So as I’ve stated before multiple times in many school board meetings, I think the board needs a better process for ensuring that decisions that come from our delegated hearing officers are not defective. Under the current protocol, the status quo, we are told we can do nothing to challenge a hearing officer’s written order. I reject that notion. Hearing officers are humans, and like judges, hearing officers sometimes make mistakes. Unlike judges that routinely have their defective decisions overturned by a vibrant and fair appeals process, however, our hearing officers are apparently beyond reproach; their decisions, even if defective, MUST only be “accepted”—is what we are told.
This mindset is garbage. I reject this logic totally. I mean, what happens when we get a hearing officer who comes back with an order stipulating the “sky is green!” Are we to blindly genuflect and accept something just as blatantly wrong as it pertains to student discipline? I say no way.
Simpletons that refuse to accept the reality of this problem will be dismissive and say things such as “This is the way this process has always been conducted here.”
The problem with this line of thought is that with no appeals mechanism in place to challenge a hearing officer’s defective order, justice is not served for victims or perpetrators --be they guilty or innocent.
Here is the thing: I have no problem adopting a hearing officer’s recommended order---even if I disagree—so long as the hearing was conducted appropriately, Board Policy was followed, and there are not blatant legal problems with the order. I have accepted and have voted for many of these orders throughout my time on the school board.
But when even a Blind Man could see problems with an order---I will NEVER simply vote to accept such a flawed product.
Example 1: If the hearing officer finds, to the preponderance of the evidence, that a student committed what would be the textbook definition of a battery, yet such a hearing officer fails to
appropriately categorize this battery as what it is-- a battery------ this is a legal problem that must be challenged. This just happened, by the way.
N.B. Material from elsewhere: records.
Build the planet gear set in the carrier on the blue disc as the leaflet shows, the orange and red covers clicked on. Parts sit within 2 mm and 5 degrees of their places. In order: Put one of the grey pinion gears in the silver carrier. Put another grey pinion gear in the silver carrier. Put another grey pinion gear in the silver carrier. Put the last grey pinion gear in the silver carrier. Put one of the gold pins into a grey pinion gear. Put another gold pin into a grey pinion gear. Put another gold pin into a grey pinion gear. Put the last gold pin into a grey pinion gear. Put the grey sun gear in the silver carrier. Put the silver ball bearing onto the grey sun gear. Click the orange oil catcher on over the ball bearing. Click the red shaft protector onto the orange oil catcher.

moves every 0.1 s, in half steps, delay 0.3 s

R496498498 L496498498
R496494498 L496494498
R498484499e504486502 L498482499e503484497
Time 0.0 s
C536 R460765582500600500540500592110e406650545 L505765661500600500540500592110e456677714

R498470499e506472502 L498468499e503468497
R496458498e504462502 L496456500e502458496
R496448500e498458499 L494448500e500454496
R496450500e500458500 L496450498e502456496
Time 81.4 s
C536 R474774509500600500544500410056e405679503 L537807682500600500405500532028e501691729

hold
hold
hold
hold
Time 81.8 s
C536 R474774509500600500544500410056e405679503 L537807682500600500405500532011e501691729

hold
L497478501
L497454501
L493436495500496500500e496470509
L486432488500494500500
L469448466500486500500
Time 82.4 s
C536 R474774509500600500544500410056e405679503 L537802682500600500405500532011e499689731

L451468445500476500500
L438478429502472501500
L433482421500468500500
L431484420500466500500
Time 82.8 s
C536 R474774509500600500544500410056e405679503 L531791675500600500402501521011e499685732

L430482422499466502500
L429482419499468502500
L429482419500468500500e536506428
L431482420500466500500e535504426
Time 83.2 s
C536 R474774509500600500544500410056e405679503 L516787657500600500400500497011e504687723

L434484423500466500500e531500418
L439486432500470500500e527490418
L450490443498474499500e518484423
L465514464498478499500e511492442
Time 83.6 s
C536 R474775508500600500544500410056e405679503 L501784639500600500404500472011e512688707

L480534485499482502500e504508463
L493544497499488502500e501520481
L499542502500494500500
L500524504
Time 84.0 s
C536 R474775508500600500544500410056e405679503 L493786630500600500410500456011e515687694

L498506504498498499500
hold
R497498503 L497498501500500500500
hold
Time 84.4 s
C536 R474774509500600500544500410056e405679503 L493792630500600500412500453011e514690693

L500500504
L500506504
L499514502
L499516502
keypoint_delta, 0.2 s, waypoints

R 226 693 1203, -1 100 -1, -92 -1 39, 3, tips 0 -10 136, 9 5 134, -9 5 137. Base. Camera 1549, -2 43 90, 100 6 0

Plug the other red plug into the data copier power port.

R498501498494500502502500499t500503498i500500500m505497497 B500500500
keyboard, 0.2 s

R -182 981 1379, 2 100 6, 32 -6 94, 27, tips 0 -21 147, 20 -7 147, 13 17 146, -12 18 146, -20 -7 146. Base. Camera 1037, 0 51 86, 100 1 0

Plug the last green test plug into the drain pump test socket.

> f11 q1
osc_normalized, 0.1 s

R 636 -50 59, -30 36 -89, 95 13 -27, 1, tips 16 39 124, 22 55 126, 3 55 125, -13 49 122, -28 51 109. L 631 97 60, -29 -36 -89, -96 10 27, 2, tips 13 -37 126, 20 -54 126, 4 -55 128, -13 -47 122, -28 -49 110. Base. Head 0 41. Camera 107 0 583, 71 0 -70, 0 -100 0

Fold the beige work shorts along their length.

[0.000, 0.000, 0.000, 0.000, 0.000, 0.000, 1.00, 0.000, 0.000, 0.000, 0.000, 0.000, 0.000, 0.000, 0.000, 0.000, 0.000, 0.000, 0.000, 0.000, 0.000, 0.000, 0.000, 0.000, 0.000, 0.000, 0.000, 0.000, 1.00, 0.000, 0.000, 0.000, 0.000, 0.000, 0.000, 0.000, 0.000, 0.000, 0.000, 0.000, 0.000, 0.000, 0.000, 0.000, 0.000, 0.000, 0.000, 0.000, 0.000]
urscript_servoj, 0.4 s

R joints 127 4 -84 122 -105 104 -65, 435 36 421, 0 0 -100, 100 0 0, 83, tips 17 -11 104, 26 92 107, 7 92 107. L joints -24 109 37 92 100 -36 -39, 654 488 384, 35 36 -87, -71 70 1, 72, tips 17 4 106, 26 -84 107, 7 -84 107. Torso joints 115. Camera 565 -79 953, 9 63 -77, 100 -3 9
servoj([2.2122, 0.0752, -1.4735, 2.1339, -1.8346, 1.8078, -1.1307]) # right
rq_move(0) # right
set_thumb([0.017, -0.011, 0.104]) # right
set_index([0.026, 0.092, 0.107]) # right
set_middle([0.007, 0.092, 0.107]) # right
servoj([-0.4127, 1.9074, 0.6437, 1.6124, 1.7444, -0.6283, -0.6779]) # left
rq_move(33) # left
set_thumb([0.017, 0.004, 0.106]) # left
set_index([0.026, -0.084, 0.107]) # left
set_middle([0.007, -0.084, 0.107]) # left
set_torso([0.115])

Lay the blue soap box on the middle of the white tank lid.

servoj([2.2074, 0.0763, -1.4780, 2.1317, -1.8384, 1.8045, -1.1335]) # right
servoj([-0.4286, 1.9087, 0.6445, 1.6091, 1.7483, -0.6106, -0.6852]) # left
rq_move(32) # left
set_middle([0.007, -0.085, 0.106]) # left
Example 2: If Johnny says he did not have the marijuana on his person and yet he was expelled for having marijuana –by all means, yes, let’s have a hearing. And if the hearing officer determines from the evidence presented in the hearing that Johnny did not have the marijuana and so therefore the penalty is wrong----I’ll always accept that outcome if the hearing was conducted properly. On the other hand, if the hearing officer finds that Johnny did have the pot, but the hearing officer decides independently to exceed his/her authority and give a lesser sentence than what is mandated in board policy—THAT IS WRONG. In real life, judges have minimum mandatory sentencing requirements for some offenses, and even if such a judge wants to give a lesser sentence, this is not permitted. In the school system three years ago, we used to have a penalty with teeth for bringing marijuana on campus---it was a one (1) year minimum removal from school for that infraction. We actually had a hearing officer blatantly defy that Board Mandate, and even though “Johnny” was found guilty of bringing pot to school, this hearing officer gave a sentence of six months. That actually happened, it was an abuse of discretion and it was wrong. I voted against that order as well. (The board, over my objection, has since moved to water down the penalty for contraband possession at school and has removed the one (1) year minimum removal policy for drug infractions)
So what do we do when a hearing officer gets it wrong? Should we just accept defective orders, shrug our shoulders, grit our teeth, hold our noses and do nothing? No way, not if we are leaders we won’t.
Here is my solution: We need to have a mechanism that allows us to act in an appellate capacity for circumstances when our hearing officers make mistakes or when these hearing officers do not follow board policy with fidelity. Contrary to what some might say or think---It is not about “disagreeing” with decisions we don’t like. It is all about accepting the reality, the known fact of truth, that humans make mistakes. And such errors combined with the potential for abusing discretion to the detriment of some students and not currently having a clear mechanism to correct these situations is problematic. So why not fix this? Really, why not?
Only the status quo wins when we shrug our shoulders and fail to act to fix a blatantly defective process.